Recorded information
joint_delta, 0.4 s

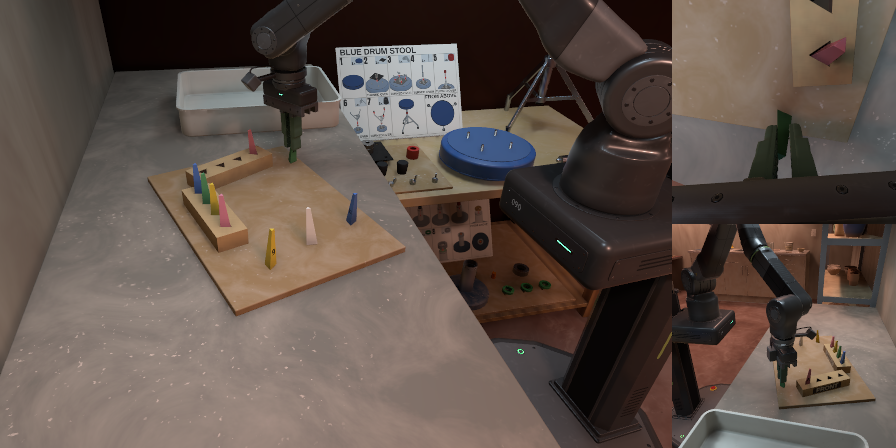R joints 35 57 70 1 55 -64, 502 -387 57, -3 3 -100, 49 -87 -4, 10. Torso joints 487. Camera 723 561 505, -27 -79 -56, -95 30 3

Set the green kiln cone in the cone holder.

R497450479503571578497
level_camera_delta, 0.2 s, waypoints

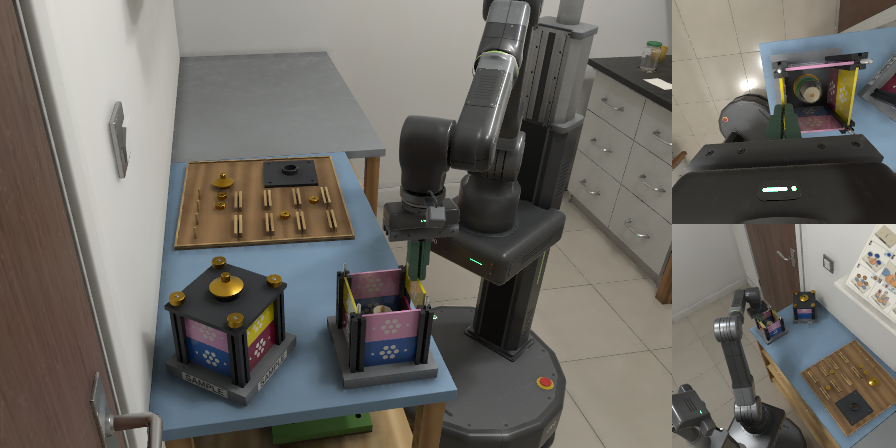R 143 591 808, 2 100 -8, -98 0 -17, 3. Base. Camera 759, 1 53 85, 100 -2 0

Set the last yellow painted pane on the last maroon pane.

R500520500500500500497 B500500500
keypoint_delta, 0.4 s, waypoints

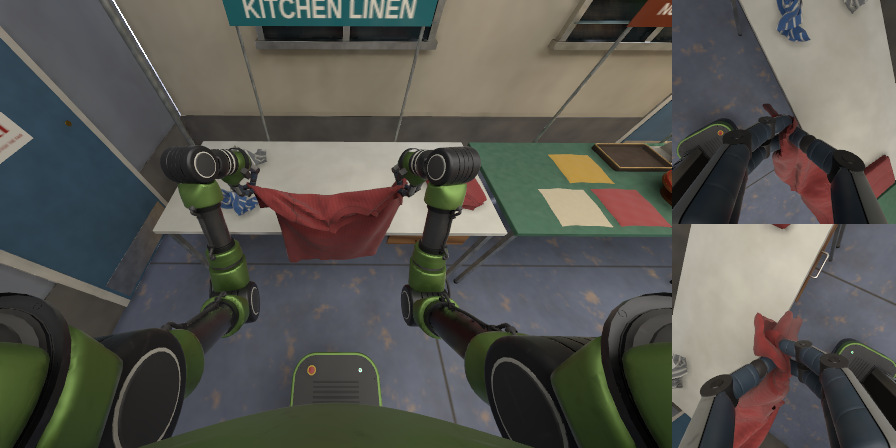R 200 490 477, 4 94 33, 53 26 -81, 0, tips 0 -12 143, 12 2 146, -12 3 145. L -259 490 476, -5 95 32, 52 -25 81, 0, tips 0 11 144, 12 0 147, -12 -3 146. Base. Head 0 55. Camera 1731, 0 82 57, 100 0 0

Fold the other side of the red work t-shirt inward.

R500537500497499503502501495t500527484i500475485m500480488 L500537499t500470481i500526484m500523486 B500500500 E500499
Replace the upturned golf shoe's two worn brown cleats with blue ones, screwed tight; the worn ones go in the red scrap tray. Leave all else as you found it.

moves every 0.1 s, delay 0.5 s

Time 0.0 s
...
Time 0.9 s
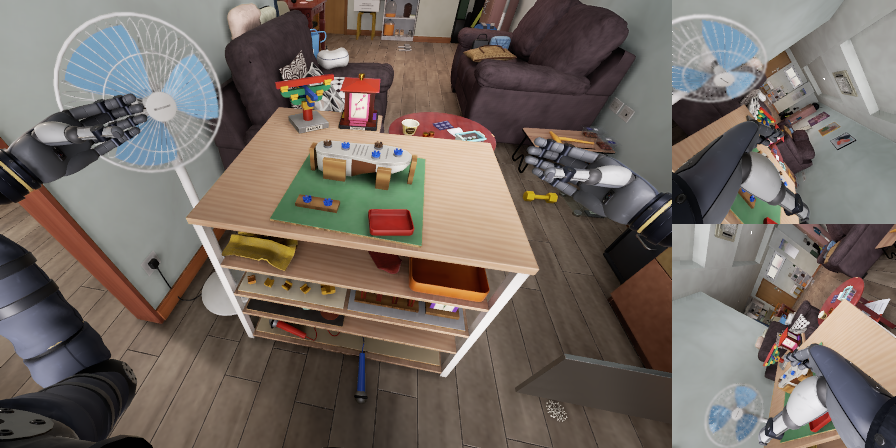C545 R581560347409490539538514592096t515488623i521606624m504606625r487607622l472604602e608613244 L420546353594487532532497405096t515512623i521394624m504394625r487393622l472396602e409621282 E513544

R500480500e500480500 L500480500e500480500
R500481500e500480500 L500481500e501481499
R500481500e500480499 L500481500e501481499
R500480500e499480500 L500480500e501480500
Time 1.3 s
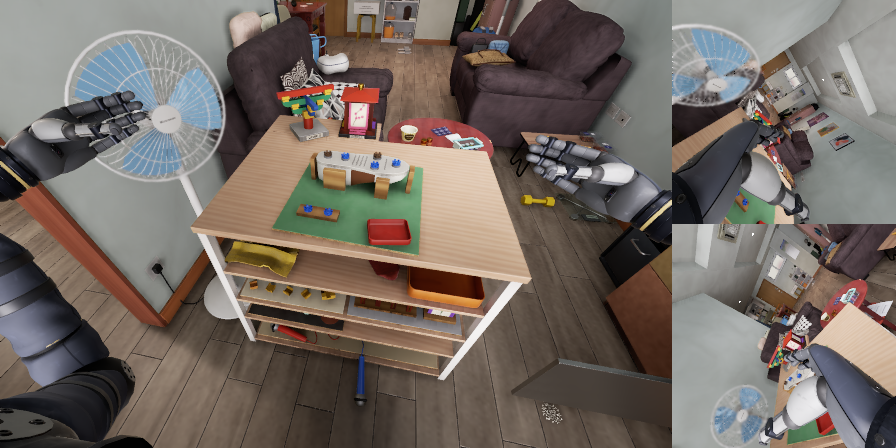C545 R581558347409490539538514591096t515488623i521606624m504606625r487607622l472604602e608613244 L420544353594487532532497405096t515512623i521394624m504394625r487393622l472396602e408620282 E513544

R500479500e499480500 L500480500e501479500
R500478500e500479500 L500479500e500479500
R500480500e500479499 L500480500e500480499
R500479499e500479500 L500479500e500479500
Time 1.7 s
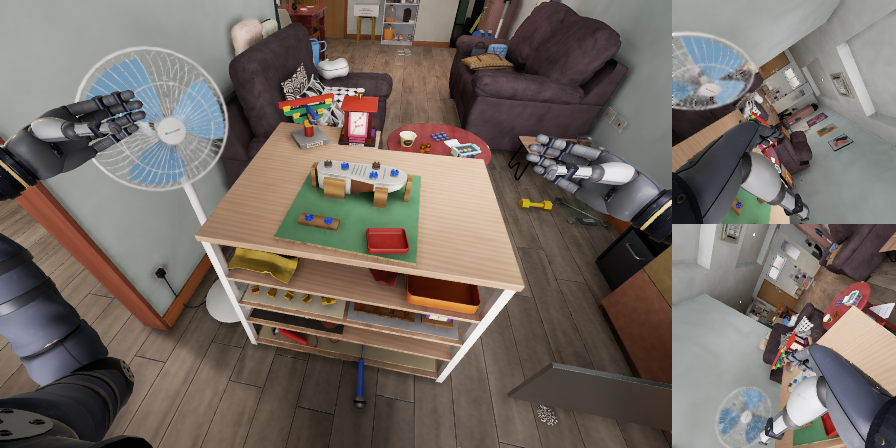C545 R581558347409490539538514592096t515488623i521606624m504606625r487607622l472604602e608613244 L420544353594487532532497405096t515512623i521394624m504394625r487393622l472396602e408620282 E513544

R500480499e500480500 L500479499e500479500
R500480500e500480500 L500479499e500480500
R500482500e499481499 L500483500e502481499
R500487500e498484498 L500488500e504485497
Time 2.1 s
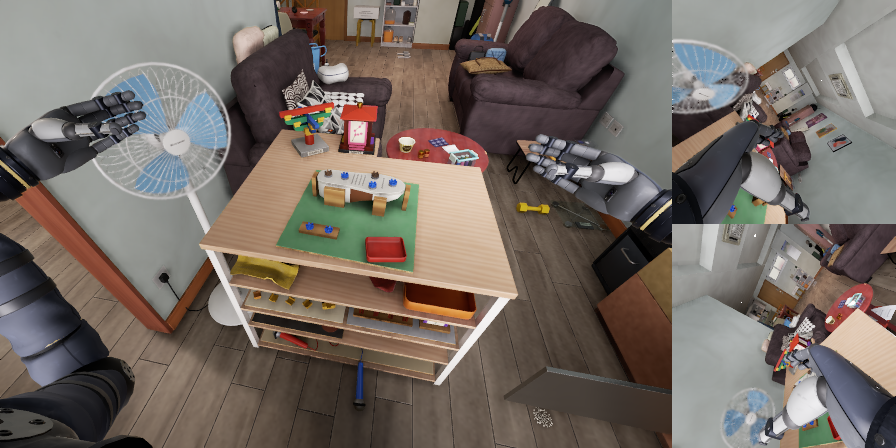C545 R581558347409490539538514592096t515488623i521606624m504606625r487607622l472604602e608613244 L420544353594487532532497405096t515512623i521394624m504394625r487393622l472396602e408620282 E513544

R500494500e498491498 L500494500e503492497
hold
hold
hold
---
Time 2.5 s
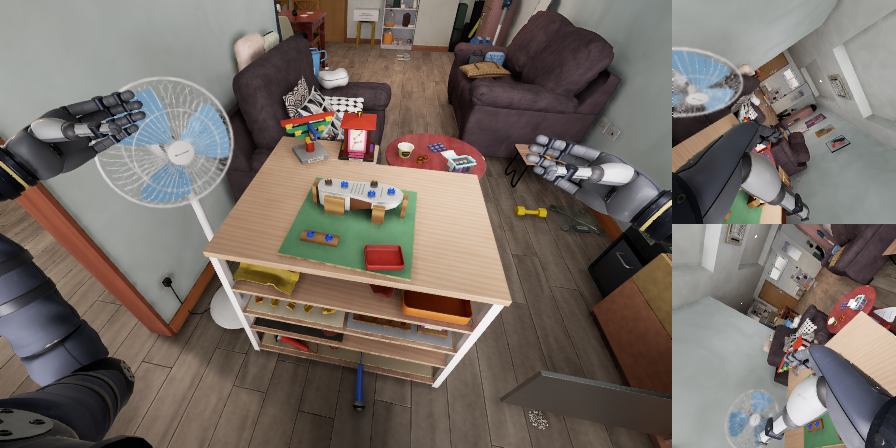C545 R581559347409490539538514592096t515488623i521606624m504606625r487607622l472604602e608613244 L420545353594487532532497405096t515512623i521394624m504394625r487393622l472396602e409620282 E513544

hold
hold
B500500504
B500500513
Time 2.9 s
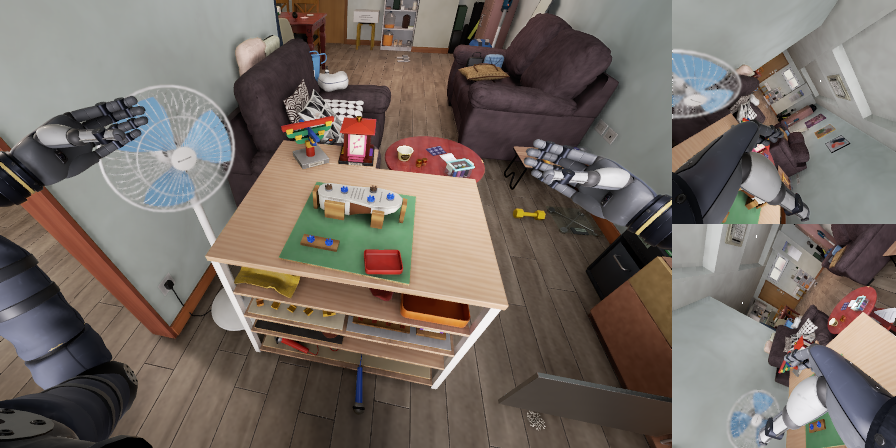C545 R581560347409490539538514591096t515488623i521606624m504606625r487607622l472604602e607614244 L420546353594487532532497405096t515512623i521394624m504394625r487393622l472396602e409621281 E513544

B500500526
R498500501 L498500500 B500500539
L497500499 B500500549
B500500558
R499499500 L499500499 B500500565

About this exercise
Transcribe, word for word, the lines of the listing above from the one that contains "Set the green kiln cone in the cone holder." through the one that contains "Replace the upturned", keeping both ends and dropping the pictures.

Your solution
Set the green kiln cone in the cone holder.

R497450479503571578497
level_camera_delta, 0.2 s, waypoints

R 143 591 808, 2 100 -8, -98 0 -17, 3. Base. Camera 759, 1 53 85, 100 -2 0

Set the last yellow painted pane on the last maroon pane.

R500520500500500500497 B500500500
keypoint_delta, 0.4 s, waypoints

R 200 490 477, 4 94 33, 53 26 -81, 0, tips 0 -12 143, 12 2 146, -12 3 145. L -259 490 476, -5 95 32, 52 -25 81, 0, tips 0 11 144, 12 0 147, -12 -3 146. Base. Head 0 55. Camera 1731, 0 82 57, 100 0 0

Fold the other side of the red work t-shirt inward.

R500537500497499503502501495t500527484i500475485m500480488 L500537499t500470481i500526484m500523486 B500500500 E500499
Replace the upturned golf shoe's two worn brown cleats with blue ones, screwed tight; the worn ones go in the red scrap tray. Leave all else as you found it.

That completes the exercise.